County Commission Race a Debauchery of Loose Bedfellows

OpEd:

At 7 p.m. on November 14, 2011, a jolly looking fellow strode confidently into The Sun Shoppe Café at 540 East New Haven in Downtown Melbourne, where a group of 18 agitated political activists were holding a meeting — in solidarity with Occupy Wall Street — to change the world. The group was Occupy Melbourne and on its agenda for the evening:
 
“Joe Pishgar is looking for support to get on the ballet [sic] to run for Brevard County Commissioner in District 3 as an Occupy Candidate.”

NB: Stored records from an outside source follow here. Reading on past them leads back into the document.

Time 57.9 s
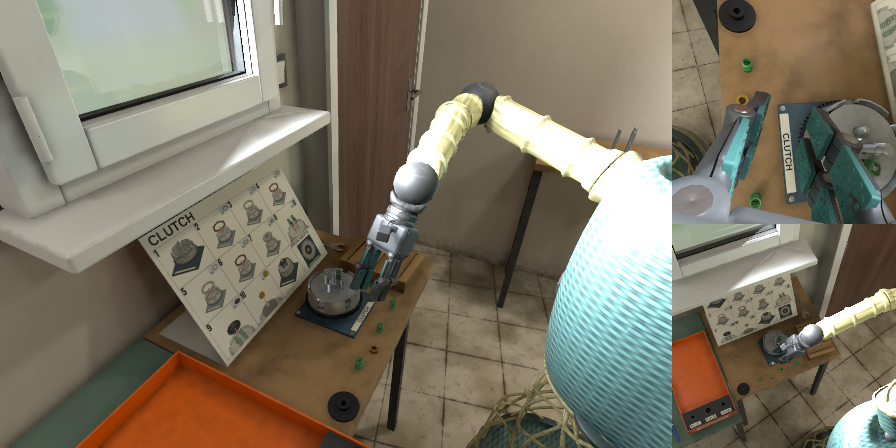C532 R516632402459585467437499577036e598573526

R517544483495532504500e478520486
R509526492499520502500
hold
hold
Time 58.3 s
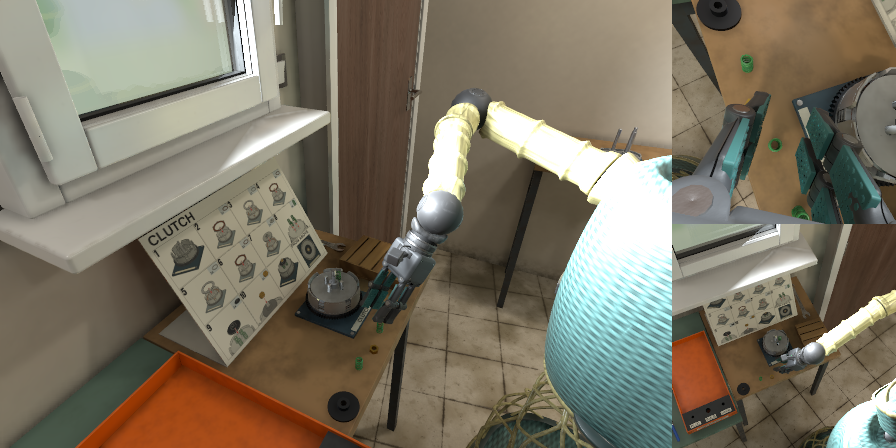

Familiar to the group as an enthusiastic protester, Pishgar pitched Occupy Melbourne for its endorsement in the primary election of August 14, 2012 in his campaign to win the Democratic Party nomination, and to run for the seat currently held by Commissioner Trudie Infantini of Melbourne Beach. Minutes of the meeting published on the Internet by the group revealed that the next item on the agenda was the distribution and discussion of a radical publication, Capitalism's Final Days.


In allegiance with Occupy Wall Street, the same leftist group that violated and laid siege to parts of Manhattan breaking into businesses, destroying private and public property, defiling NYPD squad cars with human feces and urine — Occupy Melbourne wants revolution. Joe Pishgar, now the Democratic Party nominee for District 3, wanted the fringe group's endorsement — and he got it.


Say it ain’t so, Joe.


Brevard County is a world away from New York City and San Francisco. A solid majority of residents are right-of-center, and many are very conservative. Occupy Melbourne’s deeply “progressive” values are not shared by many voters, as reflected in the group’s inability to draw more than 18 people to its third “general assembly” — 18, plus Joe Pishgar.


But no sooner had Pishgar gotten the Occupy movement behind his campaign did he pivot and re-brand himself a moderate.


Pishgar bristled with indignation about his Occupy roots after this writer posted a congratulatory comment for Trudie Infantini on a local newspaper website following the incumbent commissioner’s August 14th Republican primary win:


“Hooray for Trudie Infantini, the Iron Lady of the Brevard County Commission. Now she must dispatch the liberal challenger Joe Pishgar, a guy who marched with and sought the endorsement of Occupy Melbourne, a group that distributes a manifesto, ‘Capitalism's Final Days.’”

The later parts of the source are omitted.